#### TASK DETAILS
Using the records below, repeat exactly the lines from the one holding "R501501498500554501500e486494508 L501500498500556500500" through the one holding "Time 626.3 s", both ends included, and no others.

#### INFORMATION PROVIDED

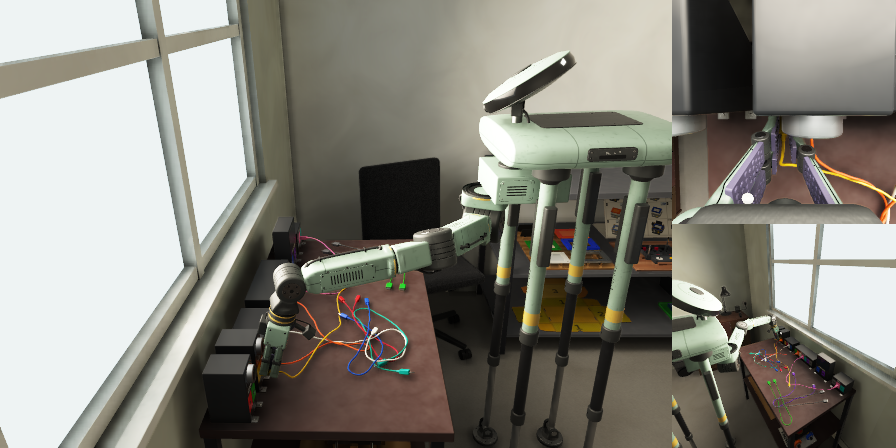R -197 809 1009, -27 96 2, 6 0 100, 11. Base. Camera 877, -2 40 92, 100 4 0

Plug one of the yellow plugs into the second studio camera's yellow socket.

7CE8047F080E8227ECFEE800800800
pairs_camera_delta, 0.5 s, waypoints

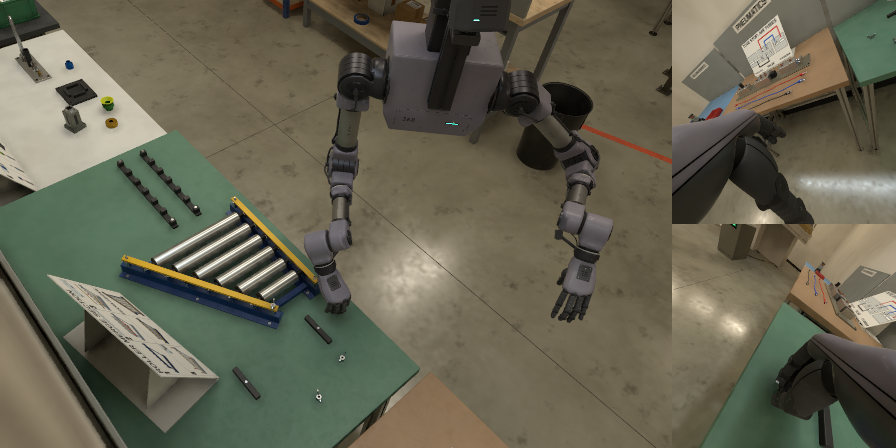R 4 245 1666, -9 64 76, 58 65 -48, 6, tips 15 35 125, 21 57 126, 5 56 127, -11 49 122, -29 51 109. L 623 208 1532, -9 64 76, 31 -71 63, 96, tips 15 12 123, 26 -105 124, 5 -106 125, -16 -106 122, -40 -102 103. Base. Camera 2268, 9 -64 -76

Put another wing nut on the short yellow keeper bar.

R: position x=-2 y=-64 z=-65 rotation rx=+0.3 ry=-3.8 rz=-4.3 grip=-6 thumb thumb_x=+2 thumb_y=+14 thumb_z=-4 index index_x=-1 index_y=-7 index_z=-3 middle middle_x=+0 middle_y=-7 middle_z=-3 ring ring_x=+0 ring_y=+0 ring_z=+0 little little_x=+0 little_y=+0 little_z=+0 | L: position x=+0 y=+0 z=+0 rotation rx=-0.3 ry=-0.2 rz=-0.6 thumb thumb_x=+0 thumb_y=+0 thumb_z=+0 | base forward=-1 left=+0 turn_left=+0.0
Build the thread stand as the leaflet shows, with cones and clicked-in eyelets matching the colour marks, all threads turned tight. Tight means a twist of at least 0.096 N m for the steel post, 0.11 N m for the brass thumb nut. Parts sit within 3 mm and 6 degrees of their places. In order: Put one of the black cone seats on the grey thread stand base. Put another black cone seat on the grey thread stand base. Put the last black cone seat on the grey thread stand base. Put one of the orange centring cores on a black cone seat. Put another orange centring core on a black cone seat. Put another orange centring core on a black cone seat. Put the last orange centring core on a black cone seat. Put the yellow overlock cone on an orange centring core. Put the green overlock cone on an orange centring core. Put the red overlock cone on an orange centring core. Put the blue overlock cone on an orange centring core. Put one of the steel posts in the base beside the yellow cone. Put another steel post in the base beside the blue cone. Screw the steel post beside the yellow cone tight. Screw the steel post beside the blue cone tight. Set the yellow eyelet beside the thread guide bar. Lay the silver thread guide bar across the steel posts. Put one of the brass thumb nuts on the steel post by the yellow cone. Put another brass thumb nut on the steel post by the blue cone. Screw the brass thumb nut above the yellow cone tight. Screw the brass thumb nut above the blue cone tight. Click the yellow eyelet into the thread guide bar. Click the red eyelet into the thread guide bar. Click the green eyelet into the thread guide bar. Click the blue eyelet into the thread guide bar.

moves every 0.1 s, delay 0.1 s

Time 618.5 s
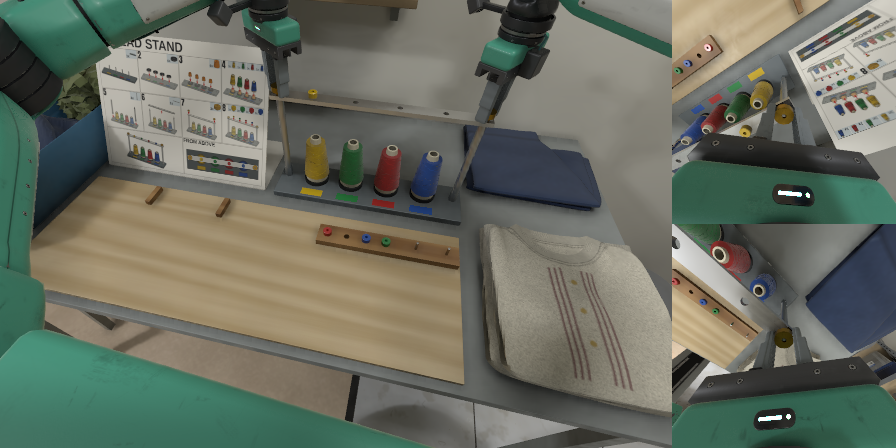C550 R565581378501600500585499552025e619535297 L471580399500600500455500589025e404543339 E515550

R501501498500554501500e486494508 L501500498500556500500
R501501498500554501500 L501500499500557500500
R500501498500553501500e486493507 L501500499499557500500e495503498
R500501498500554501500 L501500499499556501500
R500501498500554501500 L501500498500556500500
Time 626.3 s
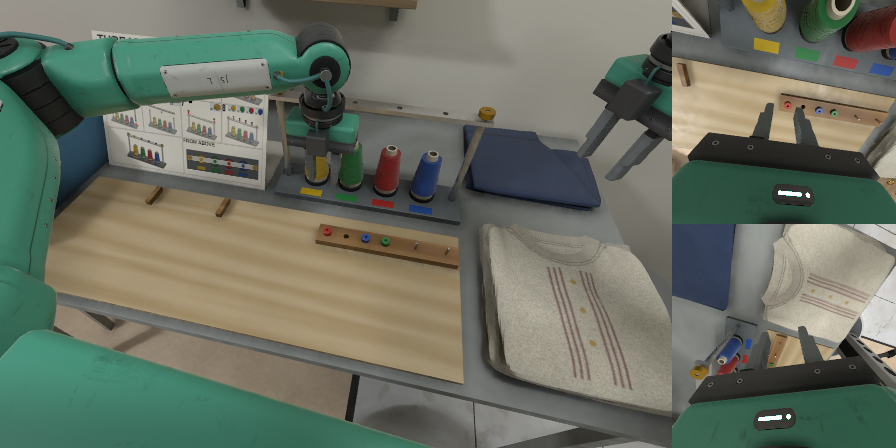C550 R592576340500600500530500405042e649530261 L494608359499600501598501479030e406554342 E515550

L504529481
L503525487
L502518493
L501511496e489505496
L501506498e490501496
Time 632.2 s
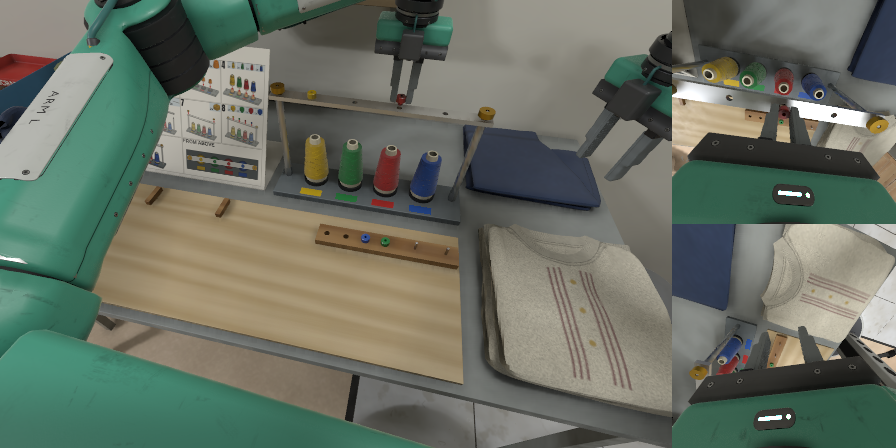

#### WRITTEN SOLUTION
R501501498500554501500e486494508 L501500498500556500500
R501501498500554501500 L501500499500557500500
R500501498500553501500e486493507 L501500499499557500500e495503498
R500501498500554501500 L501500499499556501500
R500501498500554501500 L501500498500556500500
Time 626.3 s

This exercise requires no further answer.